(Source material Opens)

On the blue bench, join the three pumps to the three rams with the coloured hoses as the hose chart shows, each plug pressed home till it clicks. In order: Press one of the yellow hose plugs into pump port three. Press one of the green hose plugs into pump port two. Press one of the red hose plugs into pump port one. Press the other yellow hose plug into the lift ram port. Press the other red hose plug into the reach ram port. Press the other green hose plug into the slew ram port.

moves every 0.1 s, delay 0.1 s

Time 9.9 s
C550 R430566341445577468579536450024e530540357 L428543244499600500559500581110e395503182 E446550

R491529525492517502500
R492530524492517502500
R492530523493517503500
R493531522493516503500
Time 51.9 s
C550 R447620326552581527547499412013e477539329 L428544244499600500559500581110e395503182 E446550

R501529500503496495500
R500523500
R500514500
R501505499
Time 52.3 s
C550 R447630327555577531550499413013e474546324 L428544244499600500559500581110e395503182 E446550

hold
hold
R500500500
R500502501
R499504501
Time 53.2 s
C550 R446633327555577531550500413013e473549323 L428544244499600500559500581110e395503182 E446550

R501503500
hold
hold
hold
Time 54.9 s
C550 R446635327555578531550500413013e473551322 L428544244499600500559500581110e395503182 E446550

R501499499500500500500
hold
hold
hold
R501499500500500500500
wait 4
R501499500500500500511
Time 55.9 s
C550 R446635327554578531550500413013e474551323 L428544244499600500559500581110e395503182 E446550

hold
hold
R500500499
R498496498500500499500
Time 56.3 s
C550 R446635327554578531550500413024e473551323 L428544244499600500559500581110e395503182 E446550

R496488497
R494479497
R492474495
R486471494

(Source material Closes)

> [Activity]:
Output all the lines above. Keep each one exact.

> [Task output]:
On the blue bench, join the three pumps to the three rams with the coloured hoses as the hose chart shows, each plug pressed home till it clicks. In order: Press one of the yellow hose plugs into pump port three. Press one of the green hose plugs into pump port two. Press one of the red hose plugs into pump port one. Press the other yellow hose plug into the lift ram port. Press the other red hose plug into the reach ram port. Press the other green hose plug into the slew ram port.

moves every 0.1 s, delay 0.1 s

Time 9.9 s
C550 R430566341445577468579536450024e530540357 L428543244499600500559500581110e395503182 E446550

R491529525492517502500
R492530524492517502500
R492530523493517503500
R493531522493516503500
Time 51.9 s
C550 R447620326552581527547499412013e477539329 L428544244499600500559500581110e395503182 E446550

R501529500503496495500
R500523500
R500514500
R501505499
Time 52.3 s
C550 R447630327555577531550499413013e474546324 L428544244499600500559500581110e395503182 E446550

hold
hold
R500500500
R500502501
R499504501
Time 53.2 s
C550 R446633327555577531550500413013e473549323 L428544244499600500559500581110e395503182 E446550

R501503500
hold
hold
hold
Time 54.9 s
C550 R446635327555578531550500413013e473551322 L428544244499600500559500581110e395503182 E446550

R501499499500500500500
hold
hold
hold
R501499500500500500500
wait 4
R501499500500500500511
Time 55.9 s
C550 R446635327554578531550500413013e474551323 L428544244499600500559500581110e395503182 E446550

hold
hold
R500500499
R498496498500500499500
Time 56.3 s
C550 R446635327554578531550500413024e473551323 L428544244499600500559500581110e395503182 E446550

R496488497
R494479497
R492474495
R486471494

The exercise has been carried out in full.